DeSantis Responds to AP Letter, Says They Got ‘Deserved Blowback’ for ‘Partisan Smear Piece’

 
Ron DeSantis

Photo by Joe Raedle/Getty Images.

Florida Governor Ron DeSantis responded to the Associated Press Monday after the news organization sent him a letter about “harassing behavior” from his spokesperson.

Last week the AP ran a report headlined “DeSantis top donor invests in COVID drug governor promotes.” DeSantis has been opening monoclonal antibody centers in Florida to treat people with covid symptoms. Citadel has millions in shares of Regeneron, and the AP report notes that the CEO of Citadal has donated over $10 million to a pro-DeSantis political committee.

The report says “it’s not unusual for hedge funds to have a wide range of investments,” that it’s “a tiny fraction of its overall $39 billion in investments,” and that President Joe Biden has encouraged the treatments as well.

DeSantis spokesperson Christina Pushaw went after AP reporter Brendan Farrington and accused the AP of trying to “politicize lifesaving COVID treatment” with the headline. Pushaw went on a tear on Twitter against Farrington, who said he was receiving death threats before making his Twitter account private.

This past Friday the AP sent DeSantis’ office a letter asking the governor to stop his spokesperson’s “harassing behavior.” Associated Press executive VP and chief operating officer Daisy Veerasingham — the next AP president and CEO — wrote, “Using her Twitter account, Christina Pushaw threatened a journalist, retweeted other threats against that journalist and issued a call to action against The Associated Press. This is unacceptable behavior from a government employee.”

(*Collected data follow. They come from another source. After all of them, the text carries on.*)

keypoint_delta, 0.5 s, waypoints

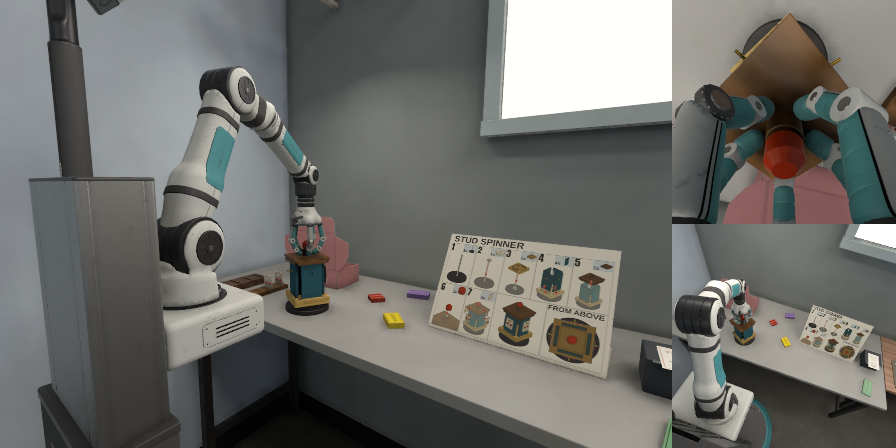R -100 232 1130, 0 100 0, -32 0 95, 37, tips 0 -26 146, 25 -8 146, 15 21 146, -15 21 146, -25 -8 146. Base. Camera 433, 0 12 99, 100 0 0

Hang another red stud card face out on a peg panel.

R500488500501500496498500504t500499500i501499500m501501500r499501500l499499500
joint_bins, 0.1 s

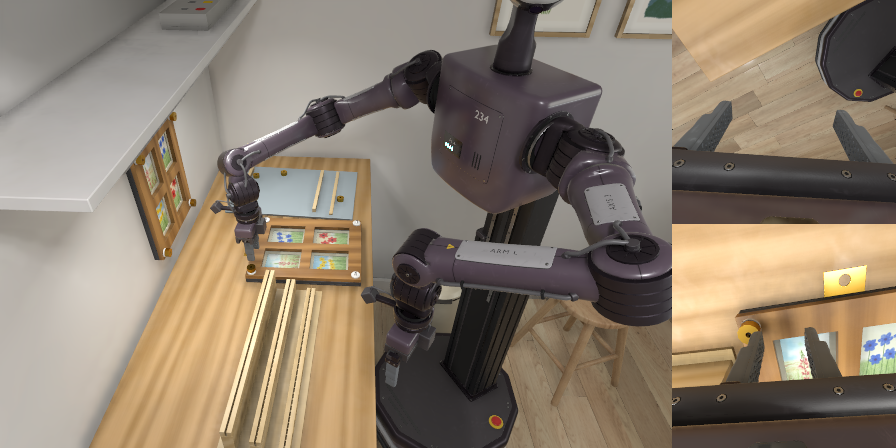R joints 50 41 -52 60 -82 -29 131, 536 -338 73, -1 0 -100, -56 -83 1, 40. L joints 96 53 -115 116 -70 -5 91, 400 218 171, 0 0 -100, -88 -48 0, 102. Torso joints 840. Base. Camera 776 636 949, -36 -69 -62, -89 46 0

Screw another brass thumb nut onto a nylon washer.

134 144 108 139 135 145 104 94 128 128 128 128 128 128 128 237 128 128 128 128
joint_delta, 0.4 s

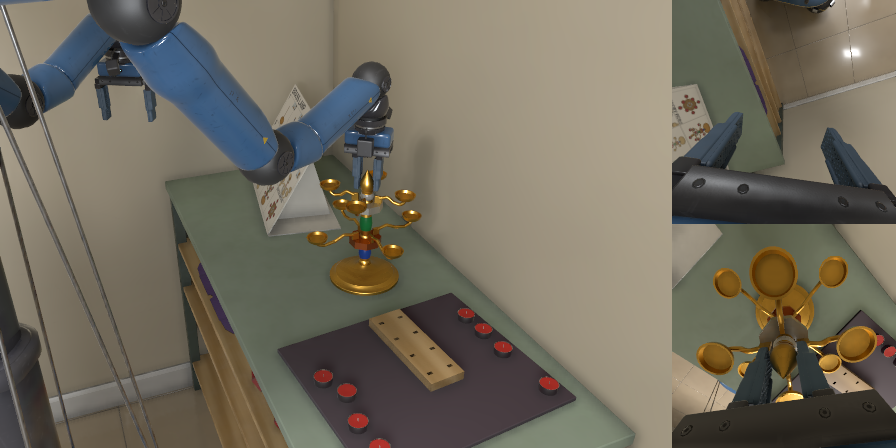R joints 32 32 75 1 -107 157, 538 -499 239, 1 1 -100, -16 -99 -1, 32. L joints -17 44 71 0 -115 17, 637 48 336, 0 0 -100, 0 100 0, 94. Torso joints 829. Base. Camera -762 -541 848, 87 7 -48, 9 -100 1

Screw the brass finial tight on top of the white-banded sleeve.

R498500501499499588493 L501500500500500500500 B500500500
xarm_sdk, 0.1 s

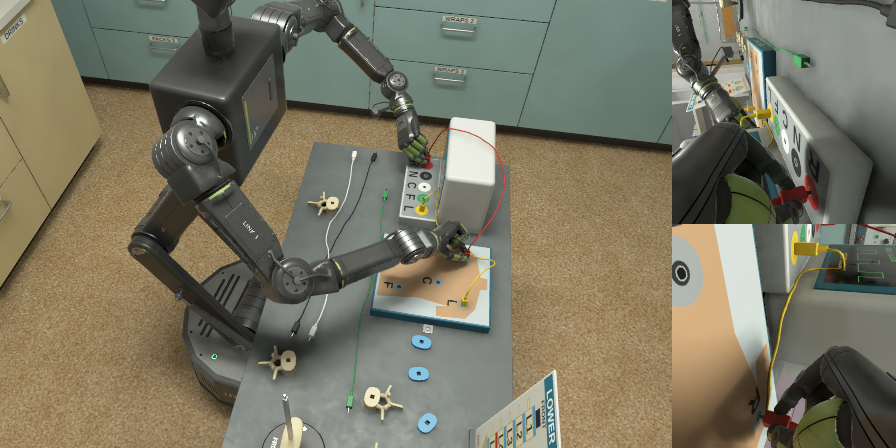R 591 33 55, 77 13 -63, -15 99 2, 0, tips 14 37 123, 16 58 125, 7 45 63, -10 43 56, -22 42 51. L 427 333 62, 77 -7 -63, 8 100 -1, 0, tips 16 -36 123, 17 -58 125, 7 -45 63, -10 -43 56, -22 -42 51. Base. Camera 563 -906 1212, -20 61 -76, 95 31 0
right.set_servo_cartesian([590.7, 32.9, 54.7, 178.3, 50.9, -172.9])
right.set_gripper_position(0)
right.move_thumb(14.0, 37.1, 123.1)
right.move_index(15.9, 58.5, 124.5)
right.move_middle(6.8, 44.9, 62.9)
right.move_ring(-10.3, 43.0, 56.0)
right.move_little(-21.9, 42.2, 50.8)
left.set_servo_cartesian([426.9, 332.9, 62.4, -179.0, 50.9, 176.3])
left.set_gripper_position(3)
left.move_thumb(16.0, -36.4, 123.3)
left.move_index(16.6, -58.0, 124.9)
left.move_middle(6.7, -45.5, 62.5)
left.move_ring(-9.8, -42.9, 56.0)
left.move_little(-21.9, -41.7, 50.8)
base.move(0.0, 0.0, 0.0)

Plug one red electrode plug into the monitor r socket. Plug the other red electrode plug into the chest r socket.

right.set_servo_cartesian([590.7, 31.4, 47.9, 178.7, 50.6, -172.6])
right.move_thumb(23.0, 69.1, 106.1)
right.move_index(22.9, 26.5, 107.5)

DeSantis responded in a letter Monday saying, “I assumed your letter was to notify me that you were issuing a retraction of the partisan smear piece you published last week. Instead, you had the temerity to complain about the deserved blowback that your botched and discredited attempt to concoct a political narrative has received.”

He accused the AP of pushing a “false narrative” that will result in people “declin[ing] effective treatment for COVID infections,” even going so far as to say it would “cost lives.”

The governor defended Pushaw as he said, “I stand by the work of my staff who went out of their way to provide the AP with the factual information necessary to dispel the AP’s preferred narrative.”